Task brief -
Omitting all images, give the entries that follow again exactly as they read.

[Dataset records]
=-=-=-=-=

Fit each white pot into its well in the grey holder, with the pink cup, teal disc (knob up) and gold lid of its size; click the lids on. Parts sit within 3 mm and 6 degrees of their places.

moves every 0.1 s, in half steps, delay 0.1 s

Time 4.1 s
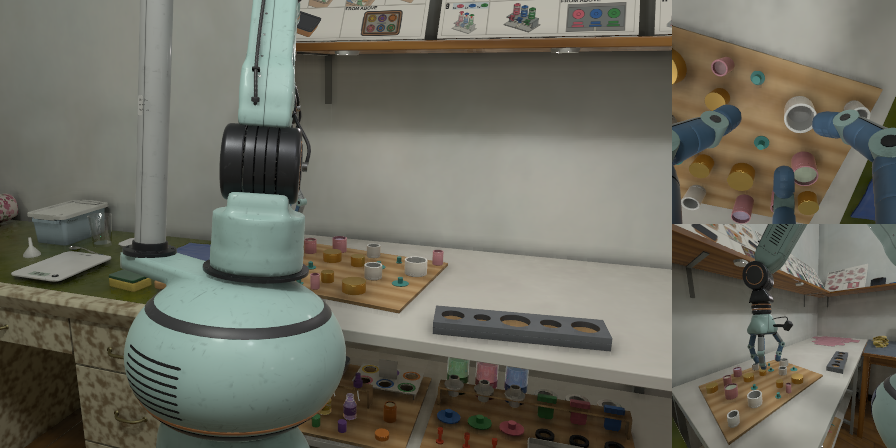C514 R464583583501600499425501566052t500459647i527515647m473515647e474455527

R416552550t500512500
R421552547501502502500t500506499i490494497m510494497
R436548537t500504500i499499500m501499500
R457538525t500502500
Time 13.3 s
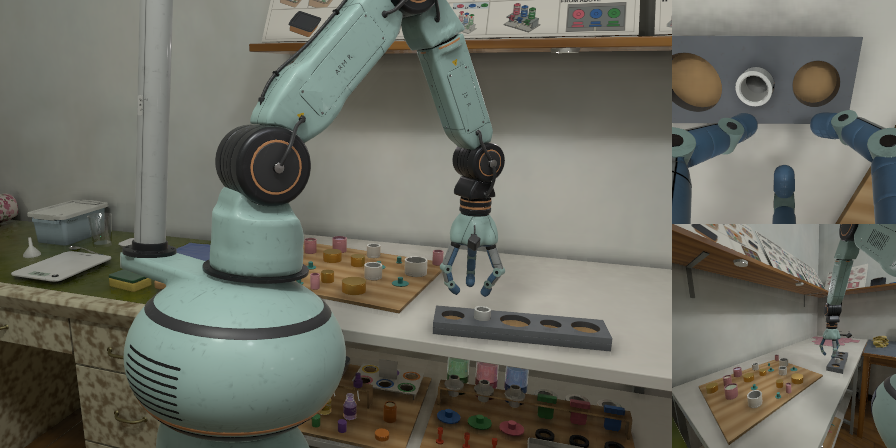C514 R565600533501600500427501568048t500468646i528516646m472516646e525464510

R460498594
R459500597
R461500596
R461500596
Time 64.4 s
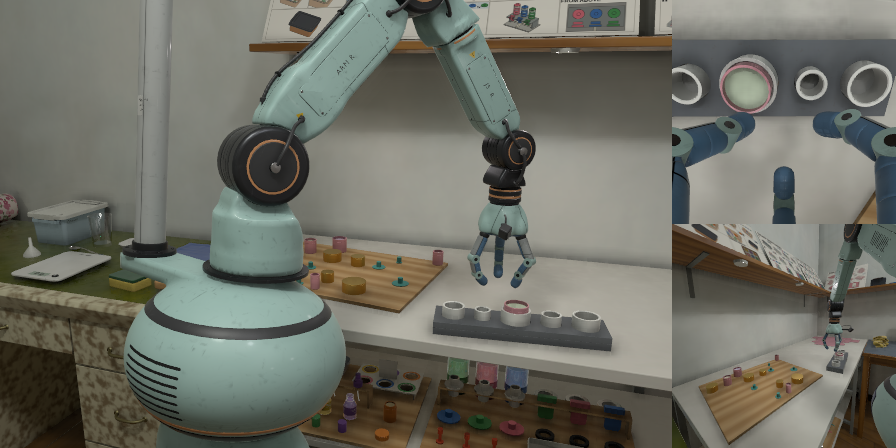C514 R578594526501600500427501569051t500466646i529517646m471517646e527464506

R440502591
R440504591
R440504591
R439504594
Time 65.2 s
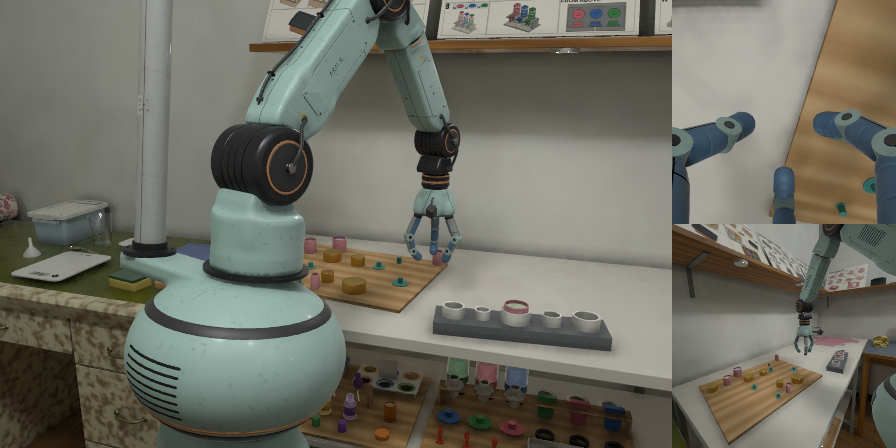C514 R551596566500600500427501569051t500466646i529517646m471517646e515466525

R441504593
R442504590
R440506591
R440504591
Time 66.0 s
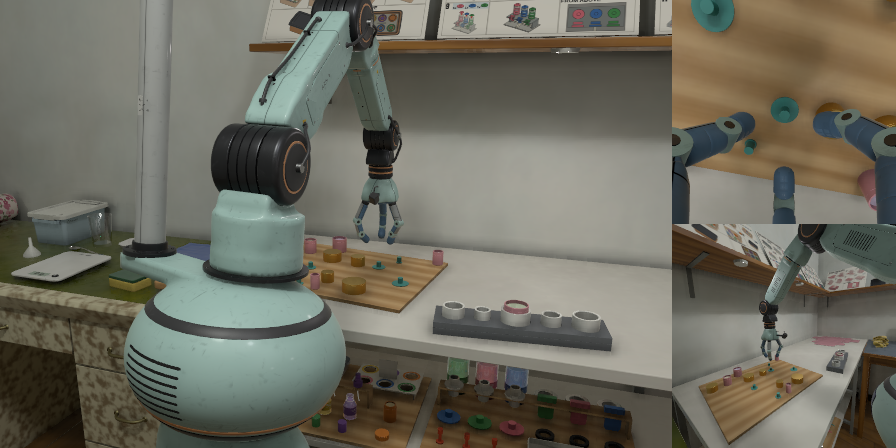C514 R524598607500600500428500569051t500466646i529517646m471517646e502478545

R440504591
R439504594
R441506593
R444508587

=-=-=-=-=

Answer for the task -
Fit each white pot into its well in the grey holder, with the pink cup, teal disc (knob up) and gold lid of its size; click the lids on. Parts sit within 3 mm and 6 degrees of their places.

moves every 0.1 s, in half steps, delay 0.1 s

Time 4.1 s
C514 R464583583501600499425501566052t500459647i527515647m473515647e474455527

R416552550t500512500
R421552547501502502500t500506499i490494497m510494497
R436548537t500504500i499499500m501499500
R457538525t500502500
Time 13.3 s
C514 R565600533501600500427501568048t500468646i528516646m472516646e525464510

R460498594
R459500597
R461500596
R461500596
Time 64.4 s
C514 R578594526501600500427501569051t500466646i529517646m471517646e527464506

R440502591
R440504591
R440504591
R439504594
Time 65.2 s
C514 R551596566500600500427501569051t500466646i529517646m471517646e515466525

R441504593
R442504590
R440506591
R440504591
Time 66.0 s
C514 R524598607500600500428500569051t500466646i529517646m471517646e502478545

R440504591
R439504594
R441506593
R444508587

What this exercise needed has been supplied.